Dr. Tiller's clinic in Witchita, KS, one of the few in the country that provides late-term abortions, is closing. With his murder, in addition to wiping out the life of a husband and father, the anti-choice movement has taken away women's access to critical, necessary services. And while the current political make-up shows that the anti-choice movement cannot overturn Roe v.

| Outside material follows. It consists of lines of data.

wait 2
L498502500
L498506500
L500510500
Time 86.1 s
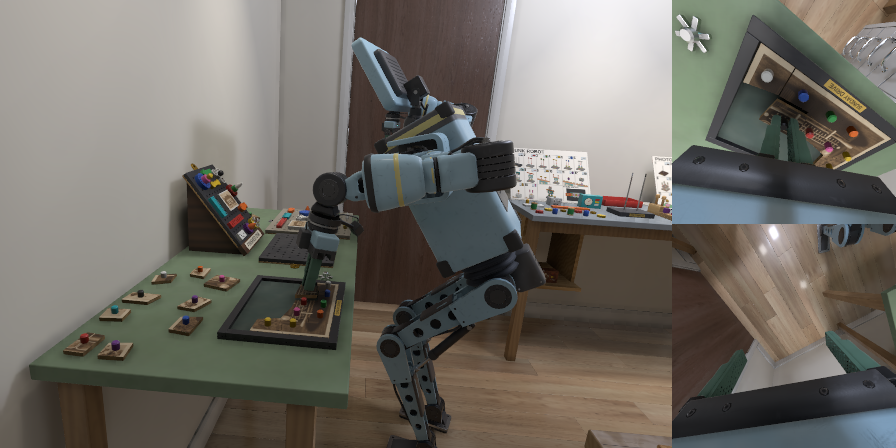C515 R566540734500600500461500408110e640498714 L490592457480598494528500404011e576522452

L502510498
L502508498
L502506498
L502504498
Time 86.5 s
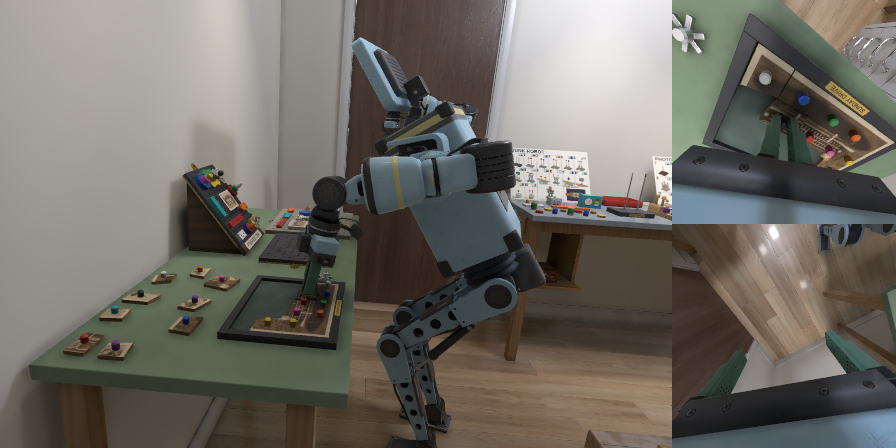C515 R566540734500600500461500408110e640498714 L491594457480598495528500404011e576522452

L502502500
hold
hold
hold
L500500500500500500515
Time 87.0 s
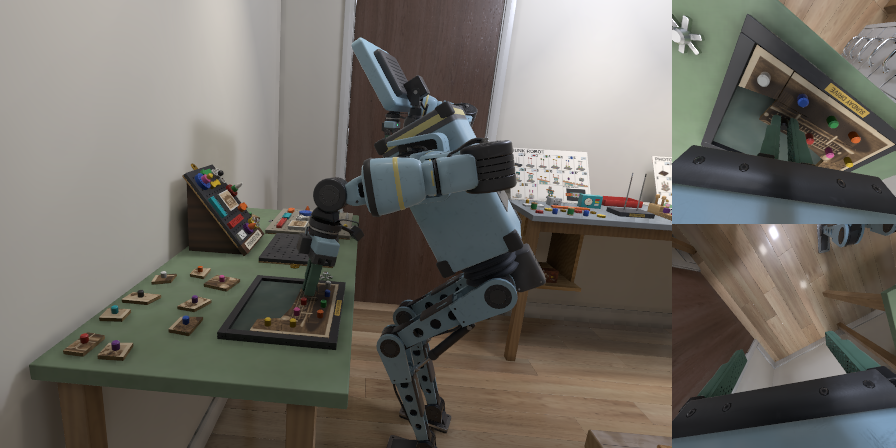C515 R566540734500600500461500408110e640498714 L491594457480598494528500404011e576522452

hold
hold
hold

Wade, Dr. Tiller's death is a reminder that all it takes is a sniper to reduce our choices even further. And since OB-GYN's aren't racing to provide abortion services at the risk of their own lives, Dr. Tiller's practice may not ever be replaced.

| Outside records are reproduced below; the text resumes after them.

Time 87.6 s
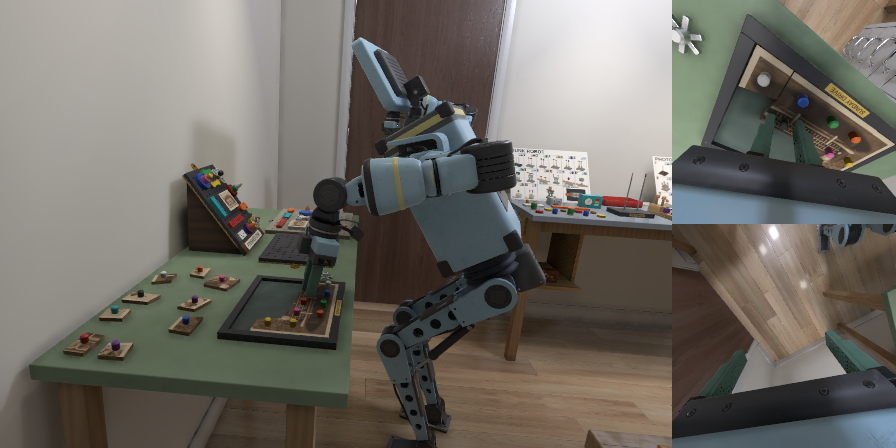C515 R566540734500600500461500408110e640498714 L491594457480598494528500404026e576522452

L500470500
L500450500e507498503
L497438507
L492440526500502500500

When I'm not a doula, I work as an abortion counselor. Although most of the women I meet with are between 4 and 7 weeks pregnant, the clinic where I work provides abortion services up until the 23rd week of pregnancy, which is the legal limit of abortion care in the state of Massachusetts.
Your reaction may be visceral, no doubt. At 23 weeks, abortion can be extremely difficult to understand or justify, and it is not uncommon to shake your head and say "I have a real problem with that," even if you are pro-choice. It is tempting, if not comforting, to separate yourself from a woman who would make this choice by assuming that she must be a monster. And I'll be honest and say that once I sat down with a woman who seemingly had no feelings about having an abortion in her 23rd week of pregnancy. It chilled me, her apparent lack of feeling. But many more times than just once, I have sat down with couples who are heartbroken: a routine ultrasound in the 20th week discovers massive deformities; an amniocentesis details profound genetic abnormalities that at are incompatible with all but the briefest of life, and suffering is certain; a doppler at 22 weeks returns no heartbeat, reducing a wanted and cherished baby into a diagnosis of fetal demise. And sometimes, due to the time it takes to run tests, or to the human inconsistencies of those who administer those tests, or the varying reliability of technology, a pregnant woman in those situations can be beyond 23 weeks. And so what do we do in the state of Massachusetts? We tell her she can deliver her dead, deformed, or doomed baby in a labor and delivery unit of a hospital -- which is as monstrous as it sounds -- or we recommend she travel immediately to one of the few clinics in the United States that can terminate her pregnancy. And with the death of Dr. Tiller and the closing of his clinic, there is now one less place where a woman in this delicate and devastating situation can go for care that is humane and treats her with dignity.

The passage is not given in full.